Language and decimal character:
JavaFoil uses your systems language settings to select the strings used for any textual output as well as to define the decimal character. See the description of the Options Card below.
Printed user's manual:
This page presents a short overview only. You can download a PDF version of a more detailed user's manual.
|The Geometry card is used to prepare the coordinates of your
current airfoil. This is the geometry which is used by all tools in
It shows a list of coordinates and a plot of the resulting airfoil shape. You can enter or paste arbitrary coordinates into this field and press the "Update View" button to copy the coordinates into the working airfoil. Remember that the coordinates must be ordered trailing edge > upper > nose > lower > trailing edge.
Additionally it contains options to create standard airfoils from several families, namely:
Note about all x-y graphs:
|These NACA airfoils are still used in a lot of
applications, but most of them are not top performers by today's standards.
As the original definition creates airfoils with open trailing edges, an
additional option is provided to close to airfoils smoothly.
You can save the generated coordinate set in several file formats.
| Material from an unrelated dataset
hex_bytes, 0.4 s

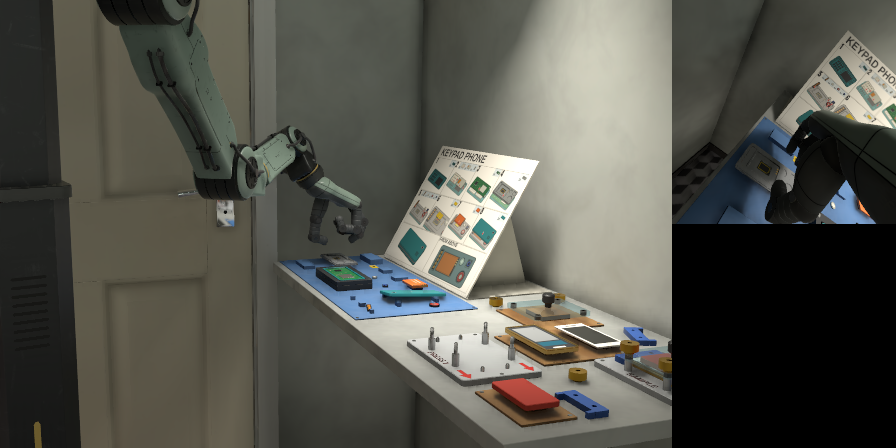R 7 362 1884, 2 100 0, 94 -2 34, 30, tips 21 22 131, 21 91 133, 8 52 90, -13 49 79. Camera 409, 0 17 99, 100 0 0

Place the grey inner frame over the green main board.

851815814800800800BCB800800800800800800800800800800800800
Note that JavaFoil recognizes the file type by its extension, so you have to stick to the proposed extensions.
|Here you find tools to modify the geometry of the current
You can create a new distribution of points, change the camber and the thickness or deflect a plain flap. A scaling and rotating option is also available to transform the airfoil. The result of any modification is shown at the bottom of the card and is also transferred back to the Geometry card. Each transformation is executed when you press the button to the left of the corresponding text entry field.
Before a modification is performed JavaFoil saves a copy of the current geometry on top of a stack and you can either use the "Undo" button to back up to the previous configuration or select the desired configuration from the combo box. It is recommended to enter a name which reflects your modification before pushing the "Modify" button (e.g. "NACA 0010 / F+10" for a 10° flap deflection). To reduce memory overhead, the number of undo steps is currently limited to 10. Each additional modification will drop one saved geometry from the bottom of the stack.
|This card can be used to design an airfoil based on a
prescribed target pressure (coefficient) distribution. Such a method is called "inverse design" -
the geometry of the airfoil is a result of the given pressure
Pressing the "Setup" button initializes the design procedure by copying the current airfoil. This airfoil is then analyzed at the given angle of attack and produces an initial target pressure distribution.
Now you can modify this pressure distribution either by using a smooth distortion of the target Cp or in a single point mode. Simply grab a point on the target distribution and drag it up or down to modify the curve.
After you are satisfied with the target Cp-distribution, you can run several design cycles and check the result. The current solution is overlaid on the previous results to allow for convergence check.
You can "Redraw" the screen to clear the intermediate results.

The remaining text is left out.